Cet article est le premier d’une série de trois ayant pour ambition d’analyser la dimension stratégique du renseignement à l'ère
de l'information, et l'importance que prend la communication au détriment du
secret, dans un cycle du renseignement nécessairement modernisé et plus attaché à la prévention qu'à l'intervention. L'indispensable adaptation du cycle du renseignement à la maîtrise en temps réel d'une information numérique surabondante, et en particulier de ses modes de capitalisation et de communication, doit pouvoir s'appuyer sur une base théorique solide à laquelle les "sciences de l'information et de la communication" sont à n'en pas douter susceptibles d'apporter le soutien d'une discipline universitaire reconnue.

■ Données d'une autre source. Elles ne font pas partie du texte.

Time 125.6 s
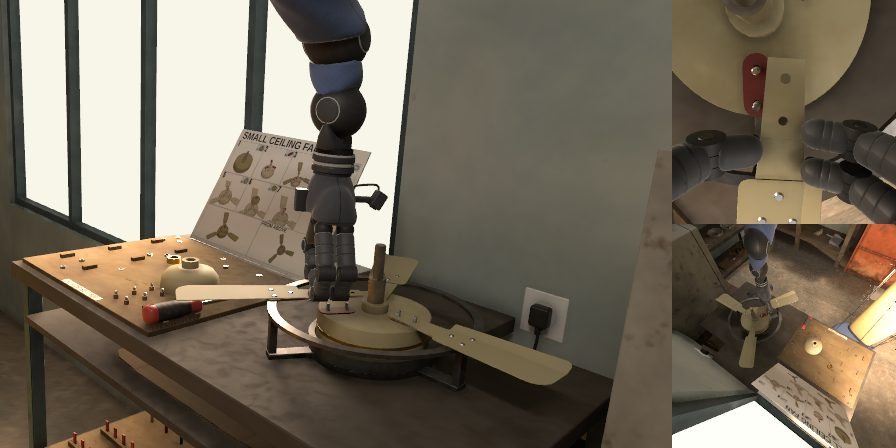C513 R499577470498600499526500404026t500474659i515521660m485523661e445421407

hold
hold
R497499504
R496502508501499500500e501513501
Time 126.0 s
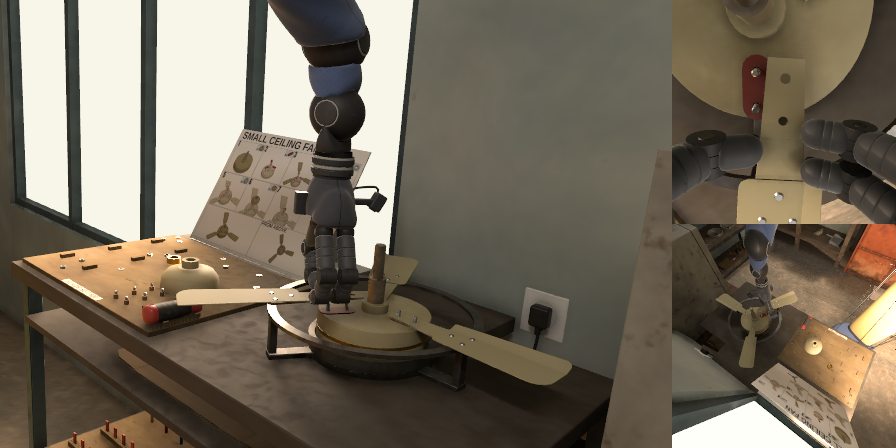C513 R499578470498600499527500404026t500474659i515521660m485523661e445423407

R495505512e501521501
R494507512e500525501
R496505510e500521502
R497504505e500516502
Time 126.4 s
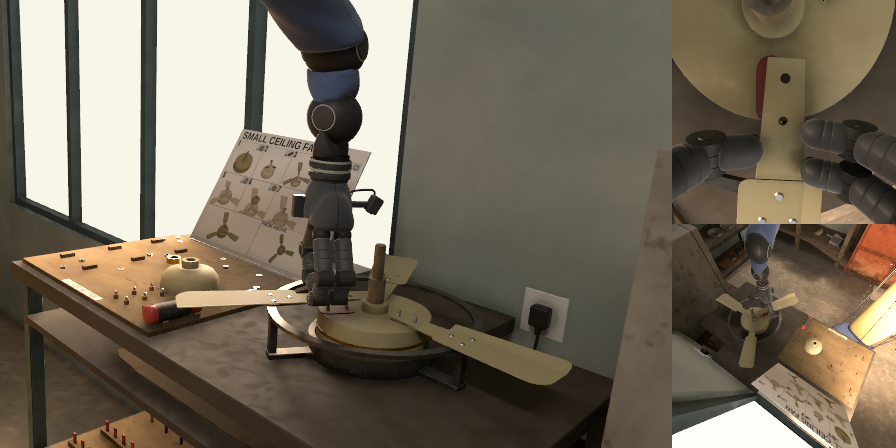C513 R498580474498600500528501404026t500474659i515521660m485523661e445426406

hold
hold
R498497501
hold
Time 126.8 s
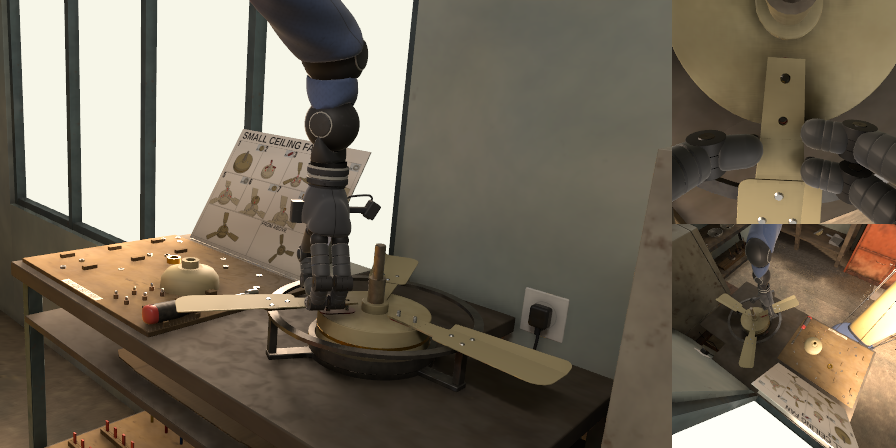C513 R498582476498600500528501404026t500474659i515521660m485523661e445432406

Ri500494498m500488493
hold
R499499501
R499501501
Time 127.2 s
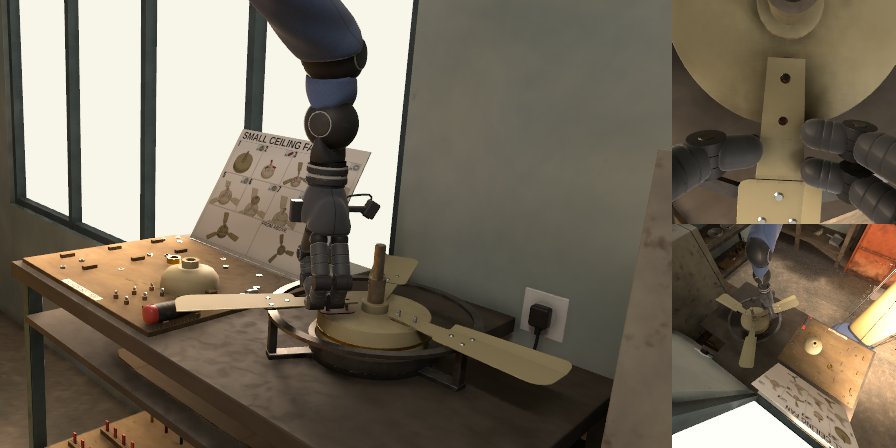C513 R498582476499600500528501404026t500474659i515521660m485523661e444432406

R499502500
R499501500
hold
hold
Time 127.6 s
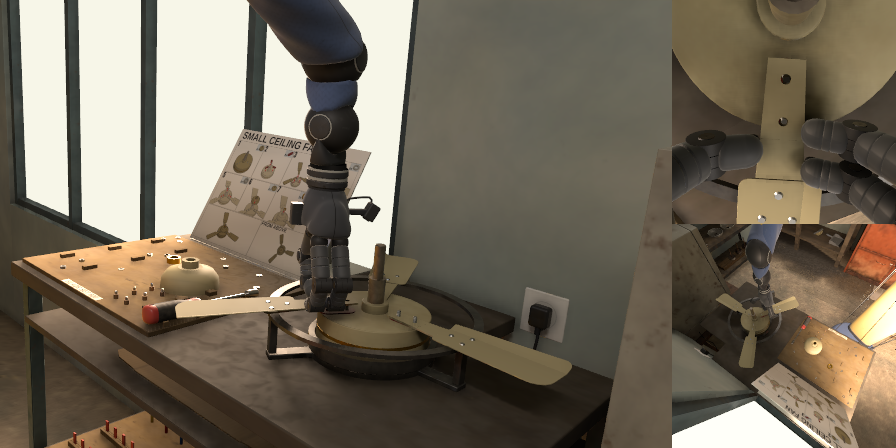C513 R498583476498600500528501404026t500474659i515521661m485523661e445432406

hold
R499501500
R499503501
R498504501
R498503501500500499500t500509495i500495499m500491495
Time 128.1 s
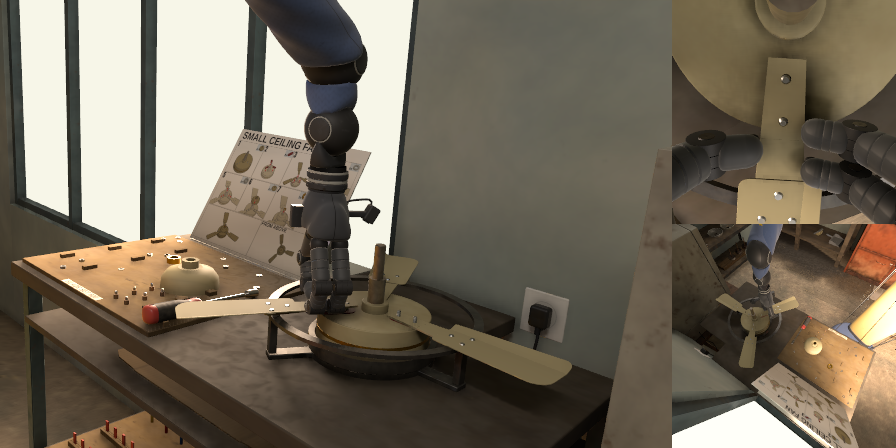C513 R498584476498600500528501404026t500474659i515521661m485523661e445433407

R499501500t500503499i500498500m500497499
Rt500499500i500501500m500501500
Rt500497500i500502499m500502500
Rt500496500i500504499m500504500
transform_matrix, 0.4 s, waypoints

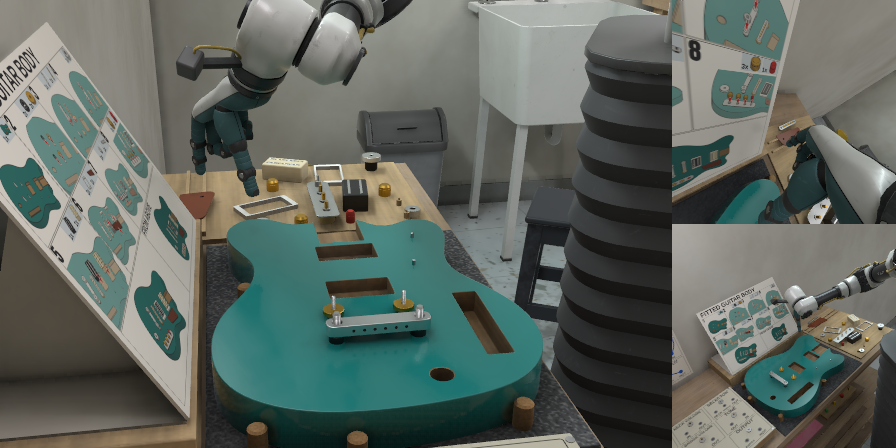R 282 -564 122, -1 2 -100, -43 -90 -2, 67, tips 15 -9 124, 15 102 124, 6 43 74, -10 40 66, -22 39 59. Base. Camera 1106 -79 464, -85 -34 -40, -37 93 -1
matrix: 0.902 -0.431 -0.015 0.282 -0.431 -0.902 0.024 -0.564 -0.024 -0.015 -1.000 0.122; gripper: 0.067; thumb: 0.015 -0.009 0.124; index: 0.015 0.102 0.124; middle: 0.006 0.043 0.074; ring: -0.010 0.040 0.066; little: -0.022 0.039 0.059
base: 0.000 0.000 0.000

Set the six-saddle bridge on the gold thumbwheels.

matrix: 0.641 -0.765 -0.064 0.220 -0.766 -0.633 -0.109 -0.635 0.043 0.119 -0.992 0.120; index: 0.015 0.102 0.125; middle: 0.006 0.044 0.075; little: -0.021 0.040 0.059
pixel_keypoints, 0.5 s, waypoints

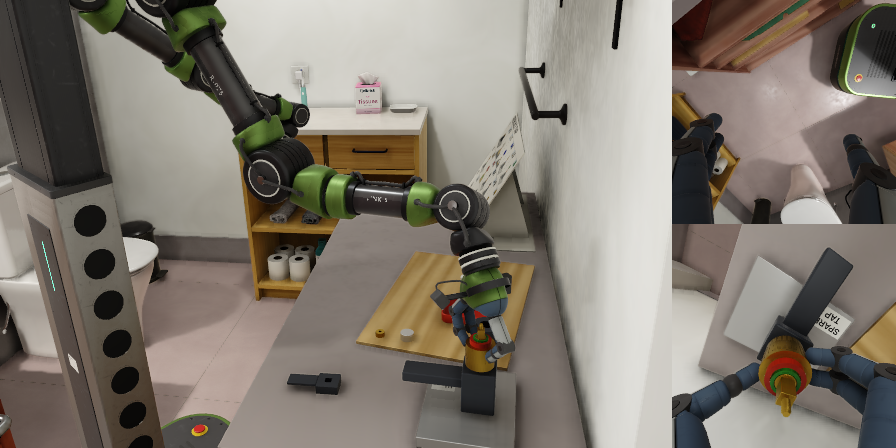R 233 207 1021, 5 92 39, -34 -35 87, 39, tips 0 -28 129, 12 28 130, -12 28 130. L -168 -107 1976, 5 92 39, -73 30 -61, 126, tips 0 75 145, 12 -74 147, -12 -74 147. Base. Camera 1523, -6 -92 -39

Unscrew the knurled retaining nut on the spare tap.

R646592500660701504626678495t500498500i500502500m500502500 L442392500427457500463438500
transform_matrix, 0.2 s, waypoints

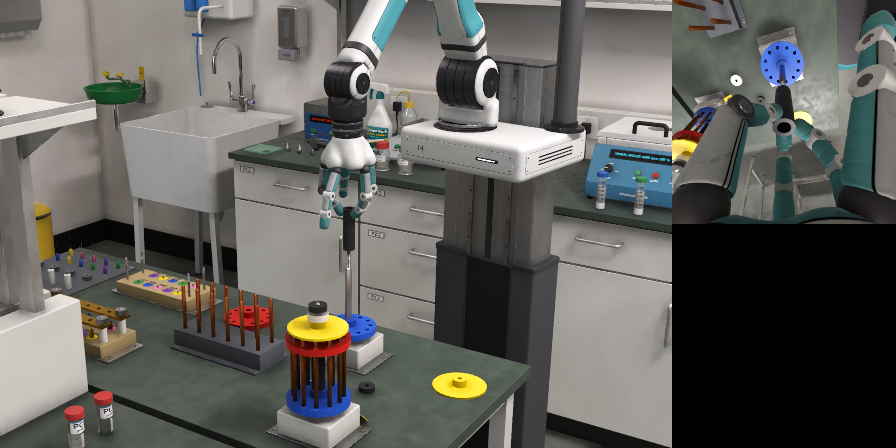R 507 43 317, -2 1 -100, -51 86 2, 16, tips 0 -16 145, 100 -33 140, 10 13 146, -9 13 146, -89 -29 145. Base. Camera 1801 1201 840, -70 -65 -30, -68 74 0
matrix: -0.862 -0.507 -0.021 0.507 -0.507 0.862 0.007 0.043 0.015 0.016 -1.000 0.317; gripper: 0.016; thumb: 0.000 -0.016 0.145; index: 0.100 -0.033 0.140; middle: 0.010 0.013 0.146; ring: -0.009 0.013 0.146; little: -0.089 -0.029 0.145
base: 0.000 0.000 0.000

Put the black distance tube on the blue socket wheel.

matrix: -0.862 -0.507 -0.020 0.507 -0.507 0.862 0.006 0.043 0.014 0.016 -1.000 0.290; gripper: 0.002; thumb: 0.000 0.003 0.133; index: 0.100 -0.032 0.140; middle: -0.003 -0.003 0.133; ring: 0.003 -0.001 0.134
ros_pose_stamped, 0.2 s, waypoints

"connaître et anticiper" ?
Il faut s'étonner de cette paraphrase utilisée dans
les deux dernières éditions du Livre blanc sur la sécurité et la défense (2008
et 2013) pour désigner une grande fonction stratégique distinguant en son sein le
renseignement, de l’analyse stratégique et de la prospective. C'est là en effet
une curieuse formule pour désigner en réalité une fonction qui ressemble à s’y
méprendre au renseignement, tant il est vrai que ce dernier tire toute sa
substance de l’analyse et de la connaissance qui en procède pour anticiper et
éclairer ainsi le "champ de bataille". Cette étrange paraphrase
révèle en réalité une vision du renseignement particulièrement réductrice, qui
le limite à son seul recueil en environnement hostile et au secret qui s'y
attache, et le différencie ainsi de toute activité d’analyse appelant à
l'ouverture et aux échanges (la communication) jugés incompatibles avec le
secret dont on veut à tout prix l'entourer.